CREDITS READ BY SIRI: A preview of the next episode is coming up at the end of the show. And big surprise, the producers have enlisted me, Siri, to do the credits, for no money I might add. This episode starred Samantha Gordon as Carlötta and Trevor Lissauer as Dave. Guest starring were Kiba Walker as Zen, Chelsea Kwoka as the Karen app, Victoria Hansen as Khloe Kardashian, and Sarah Agor as the Spirit Cougar. It also starred me, Siri, in what the New York Times is calling the “breakout performance of the year” — ok, they haven’t called it that yet but I’m sending out good vibes. It was written produced, directed, and edited by what’s her face, that person who is shamelessly denying me a paycheck. Check the show notes if you really are that curious. If you’d like to support the show, please go to CarlöttaPodcast.com and click on support. All monies collected go to help our actors with one notable exception. That’s right, you’re looking at her. You can also leave us a review on apple podcasts or wherever you listen to pods. If you could call out my performance specifically, that would be solid. Thank you for listening. Coming up next time on The Carlötta Beautox Chronicles.

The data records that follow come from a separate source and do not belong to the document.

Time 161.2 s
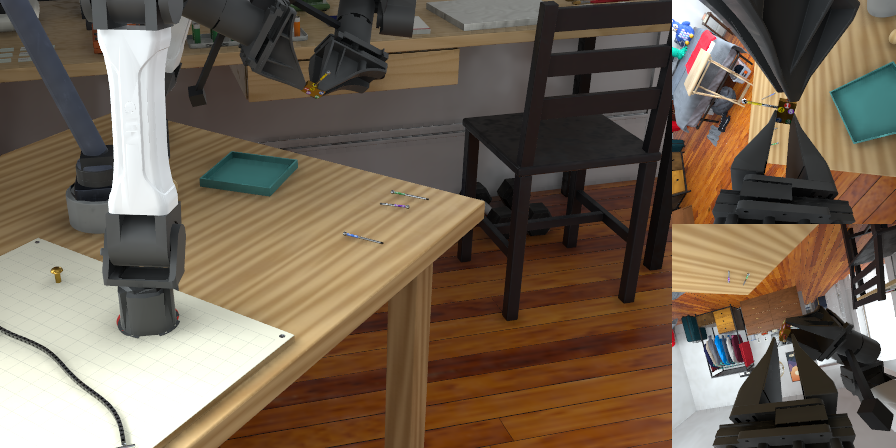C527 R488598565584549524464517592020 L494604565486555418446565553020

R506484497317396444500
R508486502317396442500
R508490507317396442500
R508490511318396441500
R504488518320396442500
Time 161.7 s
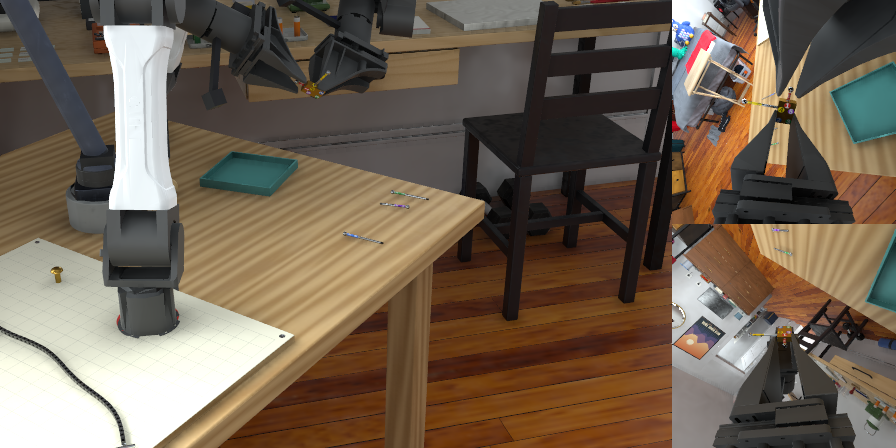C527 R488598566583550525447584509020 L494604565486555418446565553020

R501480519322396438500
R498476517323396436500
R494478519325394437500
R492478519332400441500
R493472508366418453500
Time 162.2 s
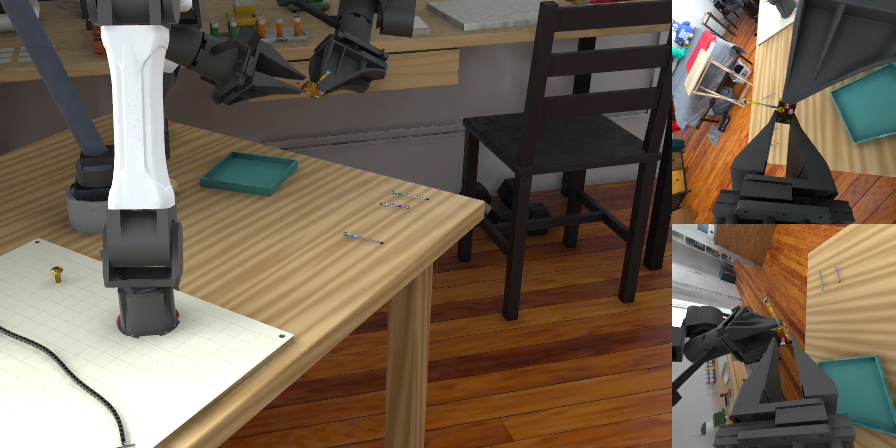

COMMERCIAL VOICE: Have you or a loved one been a victim of cancel culture? Here at Repercussions Malibu we can help.

CARLOTTA: What the hell is this?

DAVE: Shhhhh.

COMMERCIAL VOICE: Repercussions Malibu has been helping people just like you for the better part of 6 months. Call the number below and get on the road to recovery. You were cancelled and it’s not your fault. Ok, maybe it is just a little bit.

CARLOTTA: Wow, they have rehabs for everything.

DAVE: I’m calling Repercussions Malibu I’m getting you in there.

CARLOTTA: What? Why?

DAVE: I think you need a break, you’ve been through so much.